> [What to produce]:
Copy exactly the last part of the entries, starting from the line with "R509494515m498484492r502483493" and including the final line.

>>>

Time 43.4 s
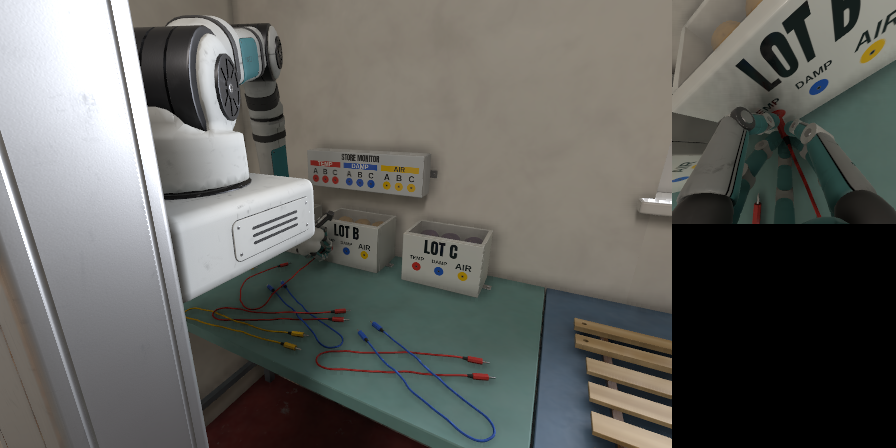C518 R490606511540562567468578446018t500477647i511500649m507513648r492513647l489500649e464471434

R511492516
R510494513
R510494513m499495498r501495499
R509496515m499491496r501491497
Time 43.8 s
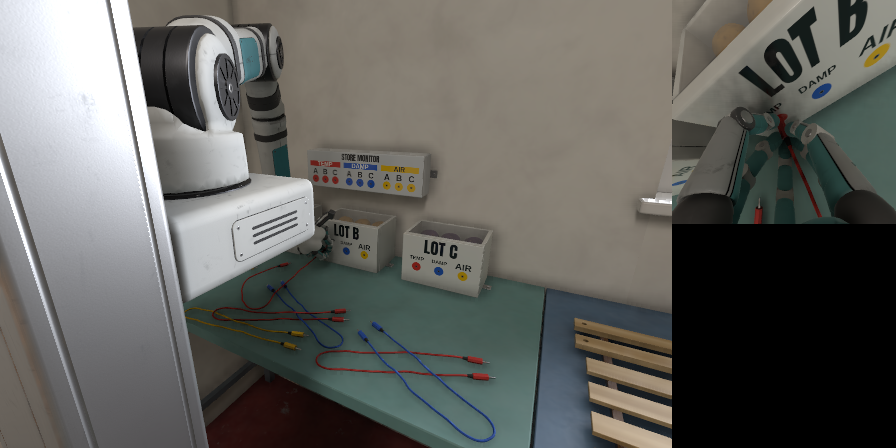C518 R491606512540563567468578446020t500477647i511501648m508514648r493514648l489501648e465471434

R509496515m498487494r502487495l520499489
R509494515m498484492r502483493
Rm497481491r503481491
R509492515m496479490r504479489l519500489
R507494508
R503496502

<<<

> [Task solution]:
R509494515m498484492r502483493
Rm497481491r503481491
R509492515m496479490r504479489l519500489
R507494508
R503496502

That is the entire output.